Encoding of rtf file

2020-02-15 09:18发布

问题:

I get a base64 encoded string which represents a rtf-file.

If I look the original text representation (before base64 encode) I see the character sequence F¸r. This should stand for Für, when displayed in a viewer. The header of the rtf-file contains ansicpg1252 so this should be the encoding except otherwise changed (escape sequences, font definitions, ..).

My problem now is that I can't correctly decode the base 64 string to its original representation. I never get F¸r anymore. Instead I have Für or even F\'fcr. Through this the representation of the umlaut is wrong when displaying the decoded rtf in a viewer.

So what is the original encoding of the rtf-file? Or what is going wrong here?

You can have a look into a sample file here. This is the base 64 encoded string I get.

Edit:

I don't have the code for the encoding, but I think I can reconstruct that.
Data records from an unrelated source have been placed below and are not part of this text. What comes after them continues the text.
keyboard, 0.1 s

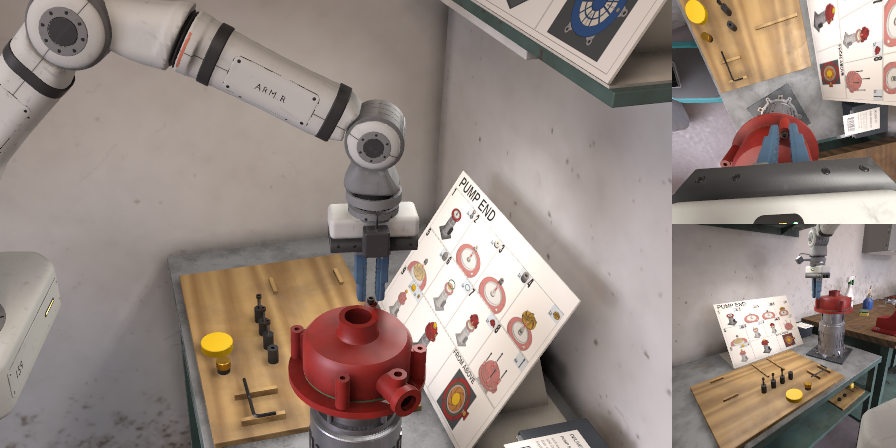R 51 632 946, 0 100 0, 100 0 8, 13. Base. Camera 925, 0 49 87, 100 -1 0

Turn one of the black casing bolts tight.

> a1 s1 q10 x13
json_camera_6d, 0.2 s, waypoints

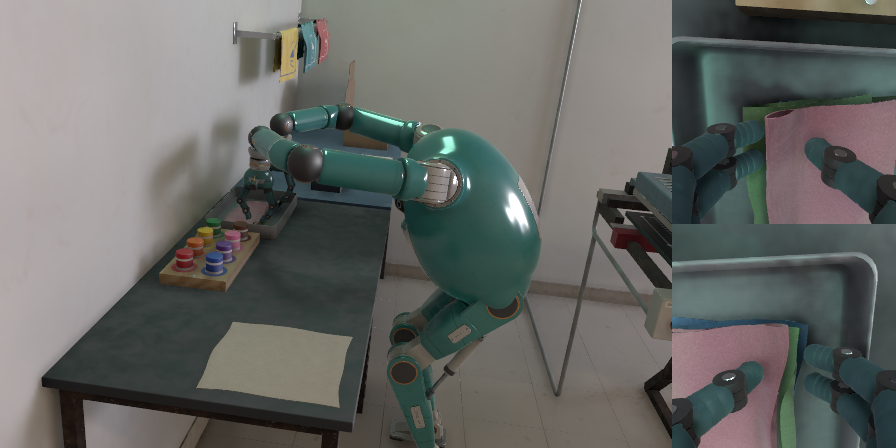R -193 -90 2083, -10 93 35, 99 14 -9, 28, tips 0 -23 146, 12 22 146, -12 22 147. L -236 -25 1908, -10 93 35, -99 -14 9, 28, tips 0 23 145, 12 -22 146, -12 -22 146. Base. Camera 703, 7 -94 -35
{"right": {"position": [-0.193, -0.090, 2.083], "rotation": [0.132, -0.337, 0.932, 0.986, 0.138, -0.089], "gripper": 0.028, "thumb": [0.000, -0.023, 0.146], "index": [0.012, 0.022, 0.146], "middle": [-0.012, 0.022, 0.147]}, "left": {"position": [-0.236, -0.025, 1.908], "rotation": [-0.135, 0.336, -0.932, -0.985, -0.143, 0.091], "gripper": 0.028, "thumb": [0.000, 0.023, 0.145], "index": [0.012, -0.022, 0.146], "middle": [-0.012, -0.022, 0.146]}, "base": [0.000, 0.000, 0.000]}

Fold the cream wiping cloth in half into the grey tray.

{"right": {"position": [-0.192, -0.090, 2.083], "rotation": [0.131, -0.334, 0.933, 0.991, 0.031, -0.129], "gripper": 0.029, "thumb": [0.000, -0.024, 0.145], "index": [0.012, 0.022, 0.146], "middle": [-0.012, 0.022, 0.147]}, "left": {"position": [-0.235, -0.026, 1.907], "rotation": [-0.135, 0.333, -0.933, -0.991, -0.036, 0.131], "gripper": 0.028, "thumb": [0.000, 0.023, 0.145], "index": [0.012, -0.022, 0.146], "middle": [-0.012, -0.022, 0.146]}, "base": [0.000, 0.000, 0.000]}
This is my code for this:

string path = "/some/path/ltxt1 Kopie.rtf";
byte[] document = File.ReadAllBytes(path);
string base64string = Convert.ToBase64String(document);
var isoBytes = Convert.FromBase64String(base64string);

File.WriteAllText ("/some/path/sketch.rtf", System.Text.Encoding.GetEncoding("iso-8859-1").GetString(isoBytes));

I tried to change the encoding, but with windows-1252 I get an error (sketch: encoding name not supported, real project: array not null).

回答1:

Your issue is not the encoding of the file. If you run your code and compare the results, the text is the same in each.
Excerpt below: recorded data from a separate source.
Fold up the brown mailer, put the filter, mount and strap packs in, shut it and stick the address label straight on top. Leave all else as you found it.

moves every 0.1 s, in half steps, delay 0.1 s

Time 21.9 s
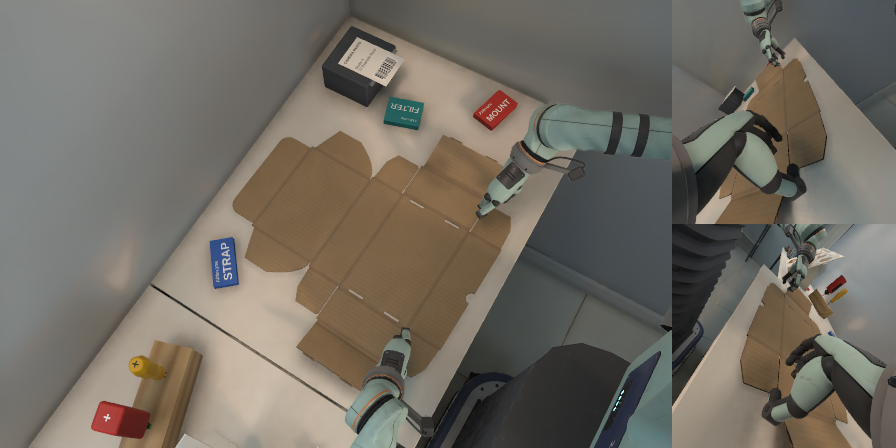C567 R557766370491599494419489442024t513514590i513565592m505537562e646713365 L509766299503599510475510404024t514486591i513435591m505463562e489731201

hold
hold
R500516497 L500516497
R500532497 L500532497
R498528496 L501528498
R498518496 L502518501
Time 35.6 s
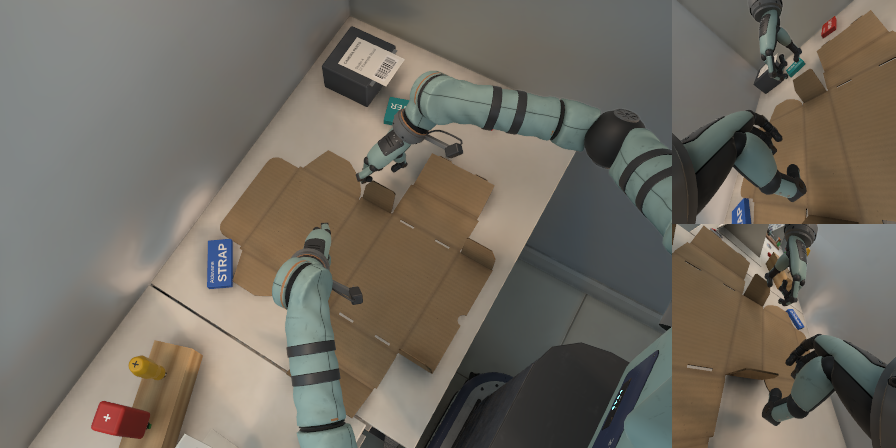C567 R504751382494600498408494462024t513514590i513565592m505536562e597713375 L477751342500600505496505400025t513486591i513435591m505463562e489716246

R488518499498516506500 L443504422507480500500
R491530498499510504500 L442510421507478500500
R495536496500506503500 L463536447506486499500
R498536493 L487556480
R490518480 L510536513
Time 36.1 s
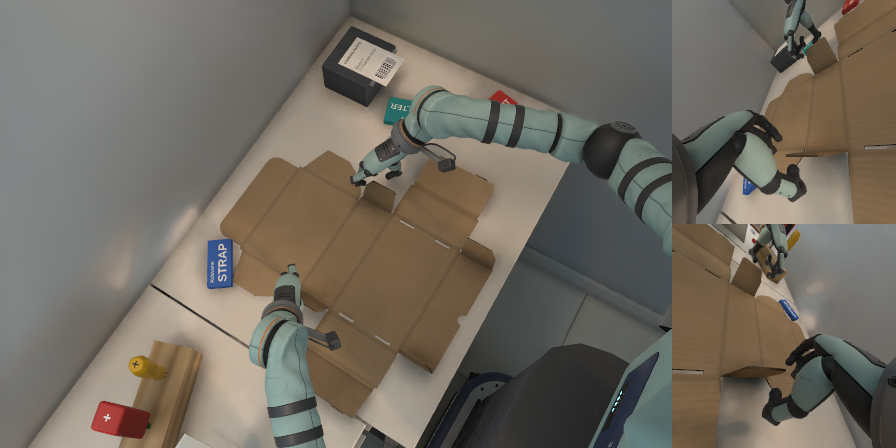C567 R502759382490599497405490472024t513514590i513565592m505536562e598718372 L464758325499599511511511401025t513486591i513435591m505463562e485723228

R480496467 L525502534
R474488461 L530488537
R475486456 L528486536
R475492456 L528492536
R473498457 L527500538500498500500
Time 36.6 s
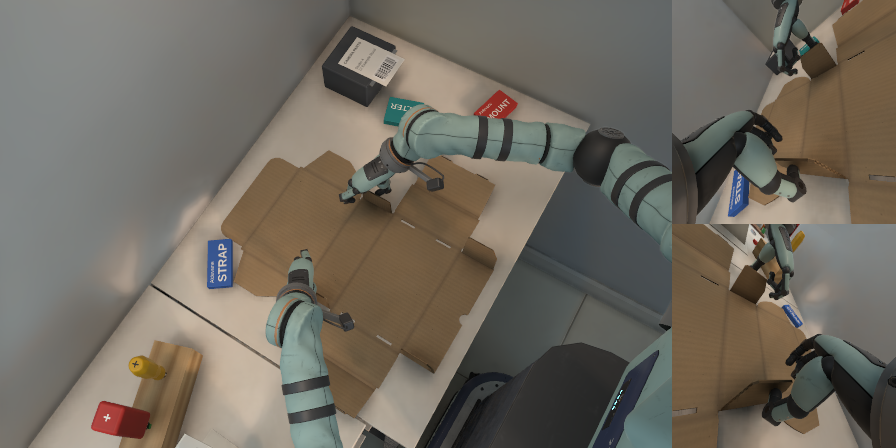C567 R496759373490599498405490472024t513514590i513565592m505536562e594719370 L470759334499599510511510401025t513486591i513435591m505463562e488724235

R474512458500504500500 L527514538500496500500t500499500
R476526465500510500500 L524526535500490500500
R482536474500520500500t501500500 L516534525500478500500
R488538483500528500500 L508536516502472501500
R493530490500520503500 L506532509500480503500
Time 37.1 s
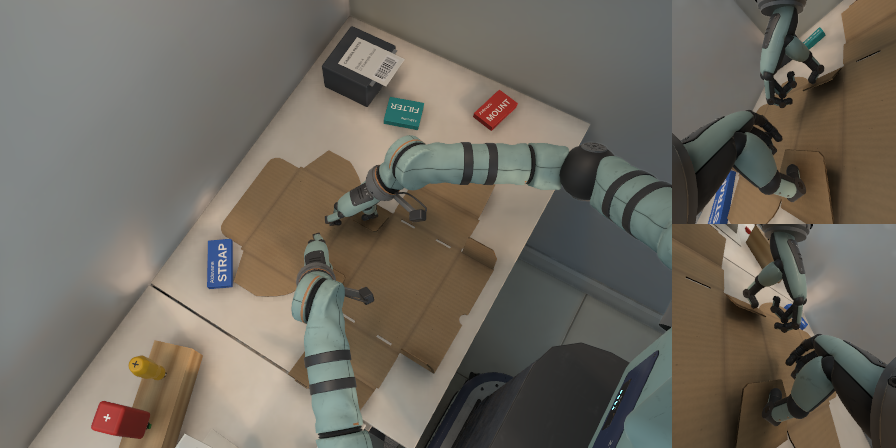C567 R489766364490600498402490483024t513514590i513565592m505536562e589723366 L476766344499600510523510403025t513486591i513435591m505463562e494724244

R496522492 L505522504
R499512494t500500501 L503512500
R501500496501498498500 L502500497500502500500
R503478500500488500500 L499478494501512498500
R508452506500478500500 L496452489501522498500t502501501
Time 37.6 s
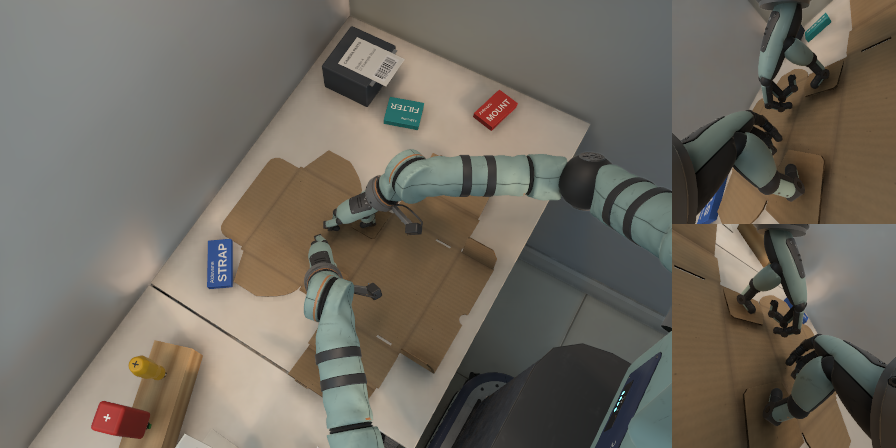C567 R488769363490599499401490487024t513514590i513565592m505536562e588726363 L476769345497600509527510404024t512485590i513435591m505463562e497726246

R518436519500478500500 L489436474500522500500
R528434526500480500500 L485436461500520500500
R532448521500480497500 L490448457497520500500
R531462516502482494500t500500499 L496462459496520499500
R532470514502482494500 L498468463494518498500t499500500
Your issue is that the source file is ANSI encoded and your second file is UTF-8 encoded. However, the RTF directive in the text tells whatever is interpreting the RTF that is it ANSI encoded (the ansicpg1252 part). So it then makes a total mess of decoding it due to the mismatch.

The simplest way around this is to make sure you write it back to disc using the matching encoding:

var iso = Encoding.GetEncoding("ISO-8859-1");
File.WriteAllText("/some/path/sketch.rtf", iso.GetString(isoBytes), iso);

Or, more simply:

File.WriteAllBytes("/some/path/sketch.rtf", isoBytes);